Technology Market Monitoring Platform

A platform providing a complete overview of the technological ambitions and capabilities of companies and institutional actors worldwide. Integrates patent data, job openings, news articles, commercial registry entries and more into a cohesive graph of the technology economy, built for a public sector client.

Overview

Built for a public sector client, this platform provides a complete, structured overview of the technological ambitions and previously acquired capabilities of companies and institutional actors across the world. The core challenge was pulling together heterogeneous, high-volume sources (patent data, job openings, news articles, commercial registry entries, and more) into a cohesive, queryable graph of the technological economy.

Architecture

Data ingestion is handled by Dagster pipelines, with each source modelled as a tracked asset with lineage, retry logic, and failure alerting.
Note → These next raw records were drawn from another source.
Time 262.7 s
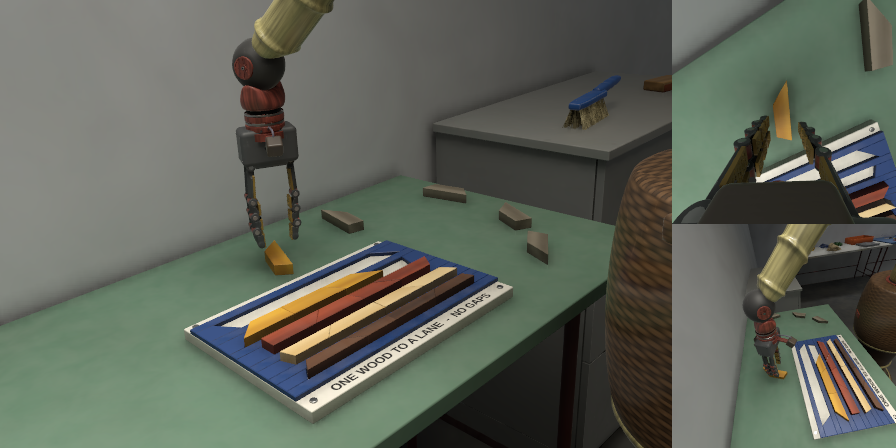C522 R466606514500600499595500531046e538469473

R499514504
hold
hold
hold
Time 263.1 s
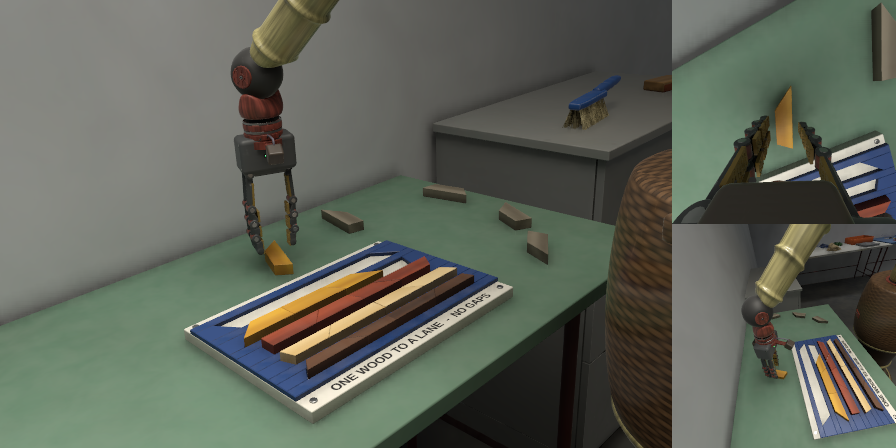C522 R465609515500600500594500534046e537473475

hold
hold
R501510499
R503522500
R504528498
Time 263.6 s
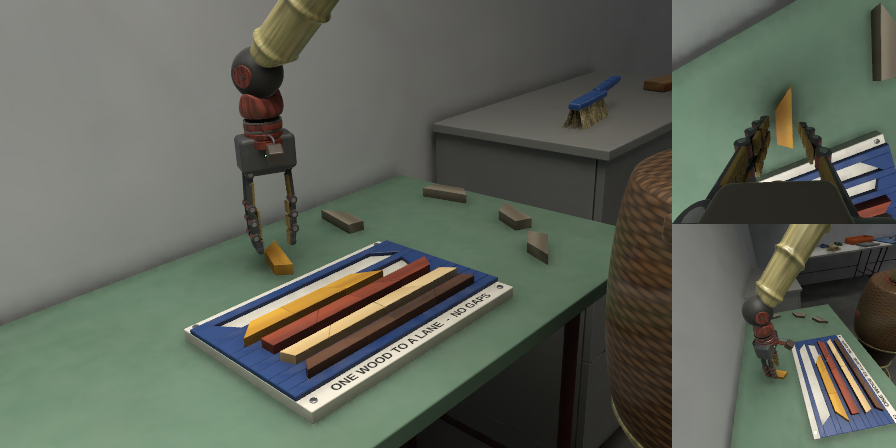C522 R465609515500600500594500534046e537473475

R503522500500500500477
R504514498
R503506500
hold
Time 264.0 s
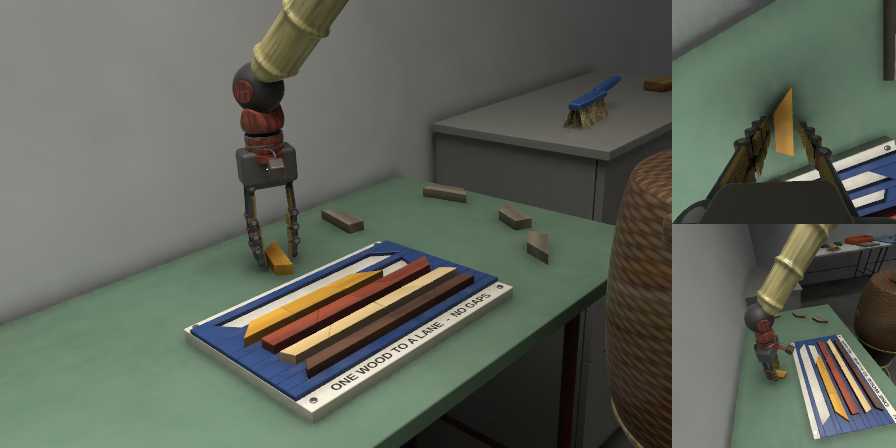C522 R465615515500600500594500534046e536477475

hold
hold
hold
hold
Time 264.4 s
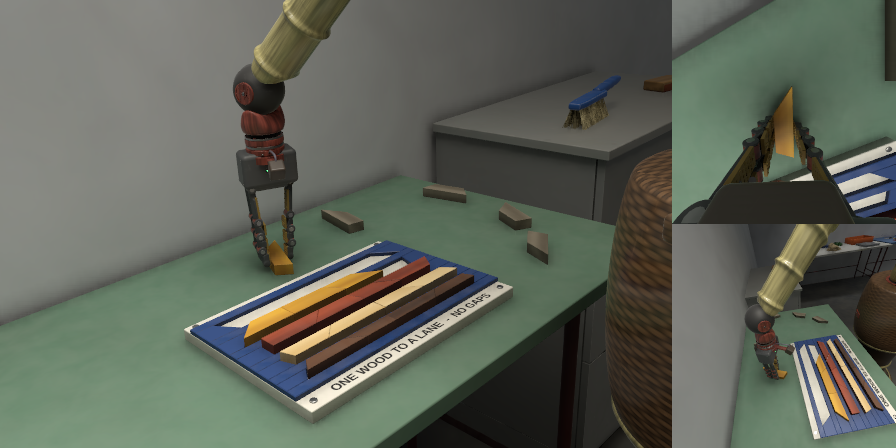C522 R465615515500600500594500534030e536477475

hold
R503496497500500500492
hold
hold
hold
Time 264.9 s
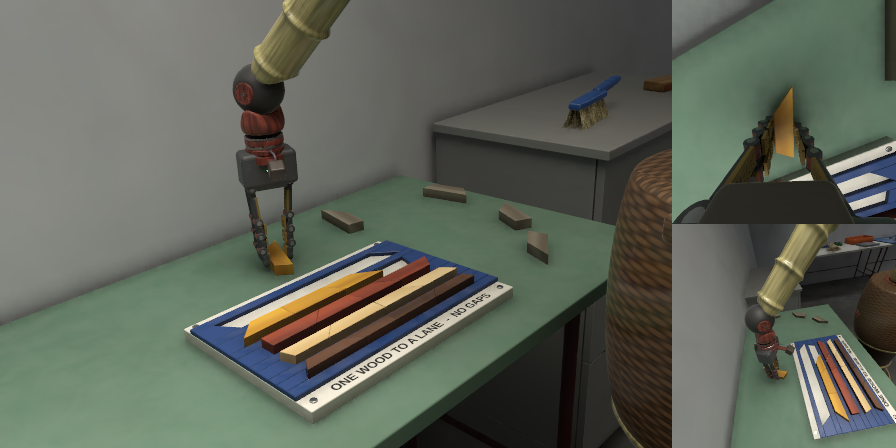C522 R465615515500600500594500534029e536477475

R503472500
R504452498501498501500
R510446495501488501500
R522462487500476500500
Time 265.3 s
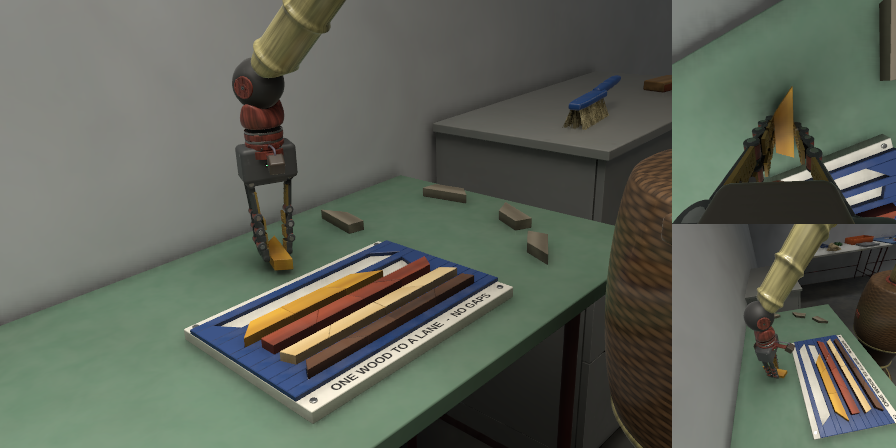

Raw source data lands in MinIO (S3-compatible blob storage), from where it feeds into a normalisation and entity-linking layer. dbt manages the transformation stages within a Postgres data warehouse, producing the clean, integrated records that form the basis of the graph. ArangoDB sits at the end of the pipeline for graph-based analysis, populated from the warehouse once the data is fully blended and resolved. The analyst-facing dashboarding and data export interface is built on ASP.NET Core and Angular. Deployment is automated via Ansible and GitLab CI/CD.

Source adapters (Python)
  → Dagster asset pipelines
  → MinIO (raw blob storage)
  → Postgres + dbt (warehouse transformation)
  → ArangoDB (graph analysis)
  → ASP.NET Core / Angular (dashboard & export)

The platform initially used ArangoDB as the primary backing store, a natural choice given the graph-oriented nature of the end goal. Over time it became clear that the ArangoDB ecosystem had not matured to the level of relational data warehouses: operational tooling, query optimisation, and community support all lagged behind. It also became apparent that the graph analysis itself was a downstream step; the bulk of the work was blending and normalising data, which Postgres handles with greater performance and lower maintenance overhead. Restructuring the pipeline to use Postgres and dbt for the warehouse layer reduced operational burden substantially, and ArangoDB was retained where it genuinely added value: traversal queries over the resolved graph.

What I Learned

  • Even when the end goal is graph-shaped, graph storage is not necessarily the right choice at every layer. Separating the data blending step from the graph analysis step opened up the option to use the best tool for each.
  • Adopting emerging technology carries hidden complexity costs that only surface under production load; the safer default is to reach for established tooling and reserve newer tech for problems it uniquely solves
  • Dagster’s asset-based model made it straightforward to reason about data freshness and re-materialise specific pipeline segments without full reruns.